TABLE-US-00001 Kind U.S. Patents Patent Number Code Priority Date Patentee US20130296755 A1 2012 May 4 Duncan, Hyde U.S. Pat. No. 6,701,529 B1 1999 Feb. 5 Extrude Hone Corp. US20070149079 A1 2001 Aug. 27 Sting Free Company US20060234577 A1 2003 May 19 Norman Wagner US20080313791 A1 2005 Nov. 23 Nagely Scott W US20080172779 A1 2007 Jan. 19 James Riddell Ferguson

[0004] The only prior art with any comparability to Cowl is US20130296755 A1, which uses shear-thickening fluid to prevent spinal injury in sports. Its main deficiency is that it is intended to stop the head from moving further after it is already in motion. This earlier approach does not conduct the energy directly from the helmet to the wearer's armored vest, and therefore will not prevent concussions, muscle damage, or cervical spine injury from high-velocity shock. As noted in the referenced patent, the earlier device is suitable for "numerous sports or other activities, such as in horse riding, [and] football."

[0005] The key shortcoming of this design is that it is meant to stop an already moving head rather than conduct all the energy around and past the head. Indeed, it depends on the user's head to be in motion to activate the protective device. The design in US20130296755 A1 employs multiple tubes filled with non-Newtonian fluid. The tubes are twisted around each other inside a flexible connector. Violent movement causes the non-Newtonian fluid to solidify, which stiffens the connectors into rigid supports. This occurs after impact and depends on the head's motion itself to cause the shear in the dilatant that is required to cause hardening and arrest further motion.

[0006] Cowl is designed specifically so that the impact itself against the user's helmet (not subsequent user movement) rigidifies the dilatant and transfers energy to the user's armor backplate.

[0007] Cowl marks a substantial advance because it provides reason for the military to equip soldiers with bullet-proof helmets. A high-velocity head shot no longer needs to be lethal even if it is blocked by a helmet.

[0008] Dilatant fluids are already used for a variety of applications such as standalone armor or impact absorption (for example in U.S. Pat. No. 6,701,529 B1 and US20080172779), and vibration dampening (US20070145079 A1). The development of armors based on dilatant fluids (for example, US20060234577 A1), is a subject of much research.


[0009] This invention consists of a cowl or hood filled with shear-thickening fluid that remains flexible under normal circumstances but becomes rigid when a high-impact physical shock is transmitted to it through the wearer's helmet. Shear-thickening fluid, also known as a dilatant, is a commercially available dass of non-Newtonian materials that change their mechanical properties in response to physical energy that creates "shear," which is a kind of plastic deformation. The change, entailing increased viscosity, occurs in some fluids extremely rapidly.

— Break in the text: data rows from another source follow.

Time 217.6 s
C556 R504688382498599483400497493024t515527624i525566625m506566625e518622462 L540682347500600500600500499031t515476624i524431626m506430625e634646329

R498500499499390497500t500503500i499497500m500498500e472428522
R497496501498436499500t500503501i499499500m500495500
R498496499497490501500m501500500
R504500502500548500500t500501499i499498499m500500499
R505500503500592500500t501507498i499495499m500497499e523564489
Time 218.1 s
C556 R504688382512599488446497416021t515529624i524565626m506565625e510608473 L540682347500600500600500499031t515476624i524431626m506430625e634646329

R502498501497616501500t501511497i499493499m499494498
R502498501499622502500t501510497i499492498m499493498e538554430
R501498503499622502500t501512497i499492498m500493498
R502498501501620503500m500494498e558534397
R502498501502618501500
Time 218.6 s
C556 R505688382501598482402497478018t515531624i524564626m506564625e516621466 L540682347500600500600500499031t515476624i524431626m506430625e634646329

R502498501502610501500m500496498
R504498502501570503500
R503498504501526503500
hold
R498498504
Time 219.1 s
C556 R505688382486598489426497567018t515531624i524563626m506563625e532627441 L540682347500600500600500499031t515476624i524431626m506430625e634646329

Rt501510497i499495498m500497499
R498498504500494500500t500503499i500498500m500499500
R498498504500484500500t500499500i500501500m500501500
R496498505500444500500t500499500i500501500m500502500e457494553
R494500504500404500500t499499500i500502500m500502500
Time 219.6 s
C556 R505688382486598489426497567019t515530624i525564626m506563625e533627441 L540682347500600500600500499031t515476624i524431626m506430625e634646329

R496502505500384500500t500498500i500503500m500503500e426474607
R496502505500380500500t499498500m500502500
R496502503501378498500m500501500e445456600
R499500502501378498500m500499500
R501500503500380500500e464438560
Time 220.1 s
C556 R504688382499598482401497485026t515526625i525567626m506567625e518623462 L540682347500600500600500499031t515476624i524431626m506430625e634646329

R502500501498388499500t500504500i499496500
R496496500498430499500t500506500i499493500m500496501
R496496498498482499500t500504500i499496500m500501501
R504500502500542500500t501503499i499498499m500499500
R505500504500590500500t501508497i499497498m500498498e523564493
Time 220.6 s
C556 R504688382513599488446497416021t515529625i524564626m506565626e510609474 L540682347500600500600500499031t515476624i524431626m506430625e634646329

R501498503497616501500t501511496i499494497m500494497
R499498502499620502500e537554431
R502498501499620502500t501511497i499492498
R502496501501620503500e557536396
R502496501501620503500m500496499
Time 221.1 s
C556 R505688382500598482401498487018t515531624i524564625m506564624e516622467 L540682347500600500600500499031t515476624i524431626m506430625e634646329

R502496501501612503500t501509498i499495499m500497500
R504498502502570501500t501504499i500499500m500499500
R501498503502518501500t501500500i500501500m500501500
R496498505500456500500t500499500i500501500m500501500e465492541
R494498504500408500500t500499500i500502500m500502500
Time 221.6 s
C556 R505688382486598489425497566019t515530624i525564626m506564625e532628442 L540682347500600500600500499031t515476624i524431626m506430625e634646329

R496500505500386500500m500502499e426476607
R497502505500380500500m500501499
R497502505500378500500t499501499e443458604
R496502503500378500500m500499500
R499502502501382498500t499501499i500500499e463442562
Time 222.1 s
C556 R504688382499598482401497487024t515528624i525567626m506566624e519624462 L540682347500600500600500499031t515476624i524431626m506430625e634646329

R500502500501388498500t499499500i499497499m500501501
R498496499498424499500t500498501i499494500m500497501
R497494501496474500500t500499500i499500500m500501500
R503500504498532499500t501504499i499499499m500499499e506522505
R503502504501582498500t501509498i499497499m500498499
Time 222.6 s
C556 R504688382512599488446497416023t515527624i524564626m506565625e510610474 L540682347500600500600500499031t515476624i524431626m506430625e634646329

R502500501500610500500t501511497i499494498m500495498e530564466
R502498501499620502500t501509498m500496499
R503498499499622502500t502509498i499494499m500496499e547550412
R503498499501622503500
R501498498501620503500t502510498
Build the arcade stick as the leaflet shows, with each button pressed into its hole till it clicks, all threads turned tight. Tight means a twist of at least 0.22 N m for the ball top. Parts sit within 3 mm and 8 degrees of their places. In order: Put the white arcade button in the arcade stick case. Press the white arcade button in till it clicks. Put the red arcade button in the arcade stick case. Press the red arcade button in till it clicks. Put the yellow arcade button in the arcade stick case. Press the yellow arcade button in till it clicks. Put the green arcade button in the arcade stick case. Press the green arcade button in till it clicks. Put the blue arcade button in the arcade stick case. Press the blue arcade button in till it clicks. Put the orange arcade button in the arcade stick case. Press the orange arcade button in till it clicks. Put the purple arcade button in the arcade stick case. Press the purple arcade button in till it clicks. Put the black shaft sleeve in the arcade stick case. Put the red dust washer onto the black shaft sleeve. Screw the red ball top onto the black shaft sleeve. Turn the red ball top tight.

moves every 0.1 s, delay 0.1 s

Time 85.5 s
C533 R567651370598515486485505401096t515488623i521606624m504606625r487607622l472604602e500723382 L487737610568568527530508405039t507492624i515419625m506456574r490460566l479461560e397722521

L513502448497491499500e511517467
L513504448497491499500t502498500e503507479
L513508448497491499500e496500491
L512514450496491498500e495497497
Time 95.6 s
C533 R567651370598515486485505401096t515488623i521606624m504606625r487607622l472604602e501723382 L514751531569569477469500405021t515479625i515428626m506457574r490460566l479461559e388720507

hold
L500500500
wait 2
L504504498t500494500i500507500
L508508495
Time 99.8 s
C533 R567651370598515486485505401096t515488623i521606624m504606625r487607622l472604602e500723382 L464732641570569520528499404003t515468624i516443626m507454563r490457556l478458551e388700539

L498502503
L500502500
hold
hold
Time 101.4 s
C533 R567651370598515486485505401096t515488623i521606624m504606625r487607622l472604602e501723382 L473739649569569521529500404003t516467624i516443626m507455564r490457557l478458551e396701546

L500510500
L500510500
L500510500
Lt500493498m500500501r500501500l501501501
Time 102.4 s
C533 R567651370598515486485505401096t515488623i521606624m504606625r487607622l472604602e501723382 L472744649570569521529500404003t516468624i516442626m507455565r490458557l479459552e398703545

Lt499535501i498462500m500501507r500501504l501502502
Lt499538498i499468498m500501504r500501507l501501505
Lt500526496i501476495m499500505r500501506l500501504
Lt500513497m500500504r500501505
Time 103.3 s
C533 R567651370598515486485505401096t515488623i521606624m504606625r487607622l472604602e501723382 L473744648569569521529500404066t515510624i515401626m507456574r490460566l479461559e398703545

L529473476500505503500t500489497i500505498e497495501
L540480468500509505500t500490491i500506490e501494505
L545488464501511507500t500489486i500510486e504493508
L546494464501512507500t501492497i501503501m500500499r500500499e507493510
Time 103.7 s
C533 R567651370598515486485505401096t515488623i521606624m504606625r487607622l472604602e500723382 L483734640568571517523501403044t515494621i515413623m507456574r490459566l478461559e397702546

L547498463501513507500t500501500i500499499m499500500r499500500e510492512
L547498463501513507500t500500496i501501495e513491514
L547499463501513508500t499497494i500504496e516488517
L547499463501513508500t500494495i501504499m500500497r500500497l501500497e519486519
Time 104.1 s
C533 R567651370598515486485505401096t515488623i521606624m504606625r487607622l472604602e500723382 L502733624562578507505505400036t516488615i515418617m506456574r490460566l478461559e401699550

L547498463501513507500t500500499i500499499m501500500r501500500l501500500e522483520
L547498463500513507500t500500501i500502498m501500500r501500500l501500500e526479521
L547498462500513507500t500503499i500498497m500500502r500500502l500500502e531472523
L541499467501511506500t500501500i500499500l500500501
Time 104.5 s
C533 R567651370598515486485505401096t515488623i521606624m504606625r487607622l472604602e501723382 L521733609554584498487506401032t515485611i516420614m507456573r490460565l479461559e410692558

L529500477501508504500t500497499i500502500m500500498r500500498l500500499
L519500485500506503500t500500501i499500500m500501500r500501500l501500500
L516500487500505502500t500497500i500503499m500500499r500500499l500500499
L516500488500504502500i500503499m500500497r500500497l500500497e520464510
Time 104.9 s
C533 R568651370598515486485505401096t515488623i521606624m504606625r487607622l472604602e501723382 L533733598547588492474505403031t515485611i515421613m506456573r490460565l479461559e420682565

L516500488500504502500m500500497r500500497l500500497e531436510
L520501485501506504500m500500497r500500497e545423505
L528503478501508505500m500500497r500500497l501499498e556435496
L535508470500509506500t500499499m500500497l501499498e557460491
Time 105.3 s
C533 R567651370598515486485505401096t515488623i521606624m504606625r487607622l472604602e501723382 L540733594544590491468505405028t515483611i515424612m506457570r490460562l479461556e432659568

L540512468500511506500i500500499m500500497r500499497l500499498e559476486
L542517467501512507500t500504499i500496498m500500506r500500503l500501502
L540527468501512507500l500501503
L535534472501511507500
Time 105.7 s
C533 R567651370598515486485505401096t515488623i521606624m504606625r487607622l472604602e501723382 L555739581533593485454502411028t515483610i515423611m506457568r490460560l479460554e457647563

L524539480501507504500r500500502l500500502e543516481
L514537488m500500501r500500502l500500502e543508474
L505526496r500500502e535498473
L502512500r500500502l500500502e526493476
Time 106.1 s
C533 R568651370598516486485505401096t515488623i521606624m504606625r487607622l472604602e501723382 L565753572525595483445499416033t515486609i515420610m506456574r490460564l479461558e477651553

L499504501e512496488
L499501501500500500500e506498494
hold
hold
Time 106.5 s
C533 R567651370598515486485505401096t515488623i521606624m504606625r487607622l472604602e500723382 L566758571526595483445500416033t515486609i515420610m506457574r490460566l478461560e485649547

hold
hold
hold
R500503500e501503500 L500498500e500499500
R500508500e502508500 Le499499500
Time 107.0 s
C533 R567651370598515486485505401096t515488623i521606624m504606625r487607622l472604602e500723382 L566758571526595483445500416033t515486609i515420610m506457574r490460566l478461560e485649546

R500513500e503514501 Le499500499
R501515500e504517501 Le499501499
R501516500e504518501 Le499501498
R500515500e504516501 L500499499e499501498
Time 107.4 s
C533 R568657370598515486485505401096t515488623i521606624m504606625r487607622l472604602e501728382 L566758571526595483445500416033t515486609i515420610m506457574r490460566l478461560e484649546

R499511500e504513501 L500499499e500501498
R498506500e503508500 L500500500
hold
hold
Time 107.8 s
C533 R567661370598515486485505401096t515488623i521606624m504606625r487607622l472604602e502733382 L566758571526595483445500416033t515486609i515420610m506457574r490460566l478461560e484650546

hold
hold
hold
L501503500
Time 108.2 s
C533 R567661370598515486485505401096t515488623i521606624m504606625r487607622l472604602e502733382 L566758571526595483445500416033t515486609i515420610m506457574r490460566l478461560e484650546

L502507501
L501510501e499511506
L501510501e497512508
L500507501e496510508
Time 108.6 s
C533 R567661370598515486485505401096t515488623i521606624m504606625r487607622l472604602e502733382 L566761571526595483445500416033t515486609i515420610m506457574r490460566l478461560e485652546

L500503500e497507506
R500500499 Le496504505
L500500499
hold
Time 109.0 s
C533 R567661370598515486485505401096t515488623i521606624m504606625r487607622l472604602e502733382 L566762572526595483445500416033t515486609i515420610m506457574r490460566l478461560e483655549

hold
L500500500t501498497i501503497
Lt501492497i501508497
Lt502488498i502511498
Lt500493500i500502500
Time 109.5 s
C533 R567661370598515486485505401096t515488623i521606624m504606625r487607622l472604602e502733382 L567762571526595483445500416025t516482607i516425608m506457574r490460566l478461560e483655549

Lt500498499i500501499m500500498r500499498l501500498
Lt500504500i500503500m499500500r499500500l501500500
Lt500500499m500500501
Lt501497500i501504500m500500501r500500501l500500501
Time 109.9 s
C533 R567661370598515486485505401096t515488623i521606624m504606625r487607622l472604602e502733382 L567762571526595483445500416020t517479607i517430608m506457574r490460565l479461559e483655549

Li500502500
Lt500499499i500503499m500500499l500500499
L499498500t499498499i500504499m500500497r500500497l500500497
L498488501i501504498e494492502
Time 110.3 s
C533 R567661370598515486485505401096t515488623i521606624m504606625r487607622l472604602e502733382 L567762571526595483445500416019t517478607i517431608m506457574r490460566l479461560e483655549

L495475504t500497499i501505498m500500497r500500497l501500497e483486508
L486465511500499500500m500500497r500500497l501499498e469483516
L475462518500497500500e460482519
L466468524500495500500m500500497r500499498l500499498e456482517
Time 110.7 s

The dilatant crystallizes under stress and behaves more like a solid than a solution. Rigid baffles inside the Cowl contain this fluid in its liquid state. A high-velocity impact causes the fluid to become viscous to the point of rigidity. The rigid Cowl does not transmit the energy delivered by the high-velocity impact to the wearer's neck or head. Rather, the energy is transmitted by the now-rigid Cowl around the wearer to the rear plate of the wearer's armored vest.


[0010] FIG. 1 is a diagram showing the invention on a user in three-quarters profile. The images are: 1, the invention, Cowl, which is attached to: 2, the user's helmet and to: 3, the user's body armor.

[0011] FIG. 2 is a rear view of the invention showing the Cowl as if it were transparent. The images are: 1, the outline of Cowl; 2, the user's helmet; 3, the user's body armor; 4, fasteners connecting the Cowl to the helmet and body armor.

[0012] FIG. 3 is a side view of the helmet-body-armor-Cowl configuration. The images are: 1, the user's helmet; 2, the user's body armor lapping onto the user's back; 3, the side-view of Cowl; 4, inter-baffle spaces for dilatant fluid; 5, baffles; 6, wire that transmits shock energy through Cowl and helps regulate baffle spacing; 7, fasteners that attach Cowl to the helmet and body armor.